Warning—This Is How Easy It Is To Steal All Your Passwords

Stealing passwords has never been easier
Microsoft and Google users in particular have been inundated in recent weeks with warnings to ditch passwords for passkeys. And rightly so. These are the passwords that unlock much of your digital life, and it’s never been easier to steal them.
Microsoft is moving fastest when it comes to leaving passwords behind, confirming its intent to delete passwords for more than a billion users. Google is not too far behind, warning that most of its account holders need to add passkeys to their accounts.
Passkeys use your device security to sign into your account, rather than a user name and password. As such, there’s no password to steal or breach, there aren’t even any two factor authentication codes to bypass or share. It’s “phishing resistant.”

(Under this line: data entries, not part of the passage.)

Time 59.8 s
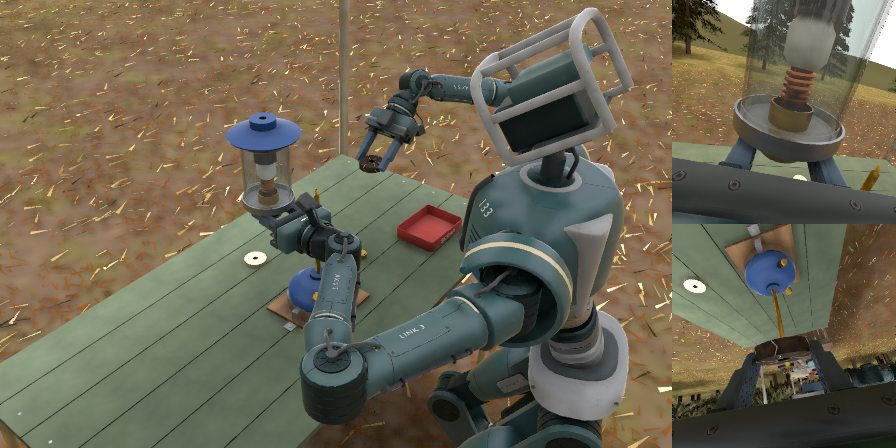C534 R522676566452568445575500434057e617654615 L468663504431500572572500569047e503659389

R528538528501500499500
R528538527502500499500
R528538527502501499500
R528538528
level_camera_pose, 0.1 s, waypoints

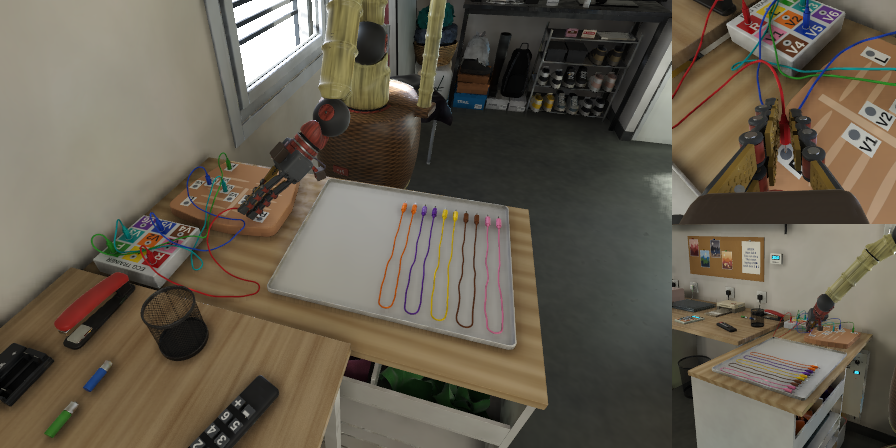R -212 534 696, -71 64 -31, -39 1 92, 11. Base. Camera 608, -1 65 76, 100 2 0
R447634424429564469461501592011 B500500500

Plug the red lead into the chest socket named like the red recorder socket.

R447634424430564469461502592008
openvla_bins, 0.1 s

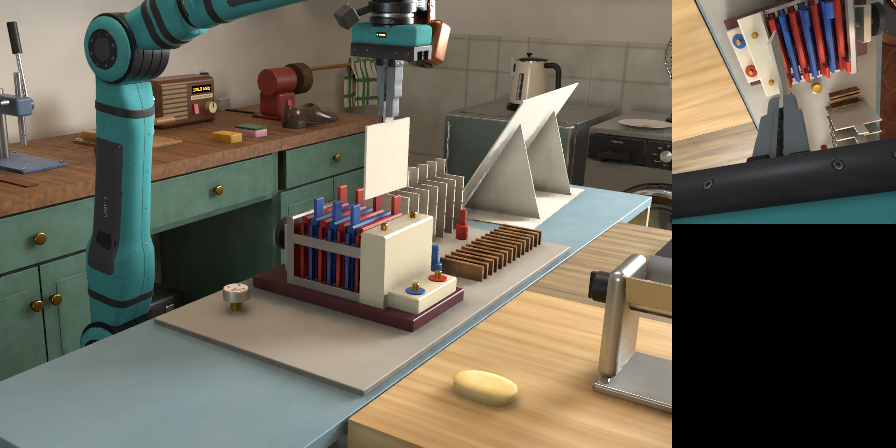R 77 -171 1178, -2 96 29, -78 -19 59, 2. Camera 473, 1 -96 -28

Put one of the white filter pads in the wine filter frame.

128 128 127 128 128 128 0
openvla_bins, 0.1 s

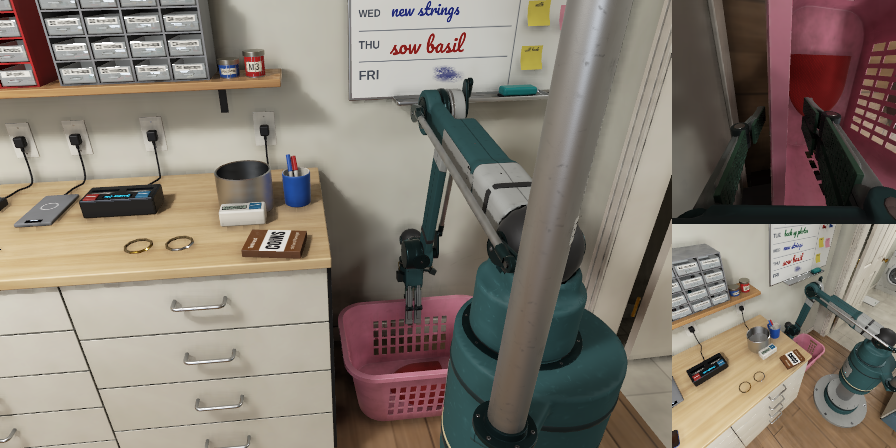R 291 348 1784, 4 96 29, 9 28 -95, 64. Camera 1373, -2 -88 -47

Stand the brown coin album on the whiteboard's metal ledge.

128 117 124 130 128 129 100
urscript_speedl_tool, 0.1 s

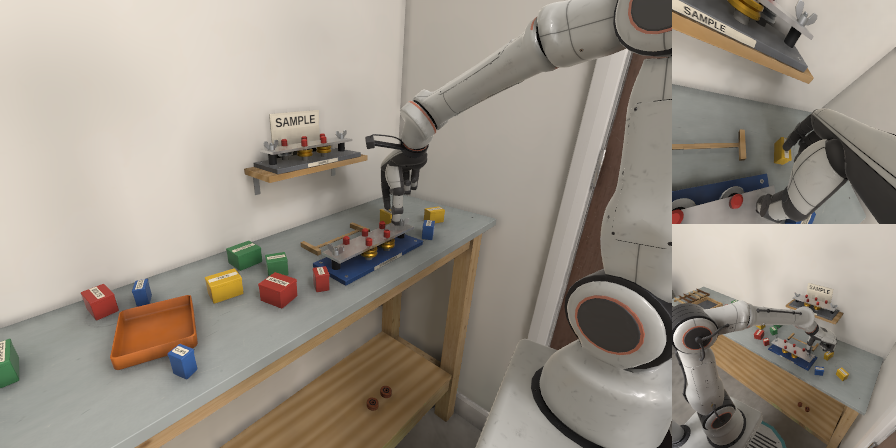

With perfect timing, the team at Okta has just warned it has observed threat actors abusing v0, a breakthrough GenAI tool created by Vercelopens to develop phishing sites that impersonate legitimate sign-in webpages.”
There’s even a video showing how this works — and it should worry anyone still relying on passwords to log into key accounts, even if they’re backed up by 2FA and especially if that 2FA is nothing better than SMS, which is now little better than nothing at all.
“This signals a new evolution in the weaponization of GenAI by threat actors who have demonstrated an ability to generate a functional phishing site from simple text prompts,” Okta says. “This technology [is]
being used to build replicas of the legitimate sign-in pages of multiple brands, including an Okta customer.”
Watch the video on Okta’s website
While it may surprise users how easily a sign-in page can be replicated, is should not surprise them that “today’s threat actors are actively experimenting with and weaponizing leading GenAI tools to streamline and enhance their phishing capabilities.”
Gone are are the days of clumsy imagery and texts and fake sign-in pages that can be detected in an instant. These latest attacks need a technical solution.
The advice remains to add passkeys to any account where it’s available, and then to stop using passwords to access those accounts. You should also ensure any passwords that need to remain on accounts are long and unique and backed up by non-SMS 2FA.
The best form of easy-to-use 2FA is an authenticator app on your smartphone, these are quasi passkeys as they link to your hardware, albeit they’re not as good as passkeys and still can be open to interception and users being tricked into sharing codes.
Okta says this “highlights a critical new vector in the phishing landscape. As GenAI tools become more powerful and accessible, organizations and their security teams must adapt to the reality of AI-driven social engineering and credential harvesting attacks.”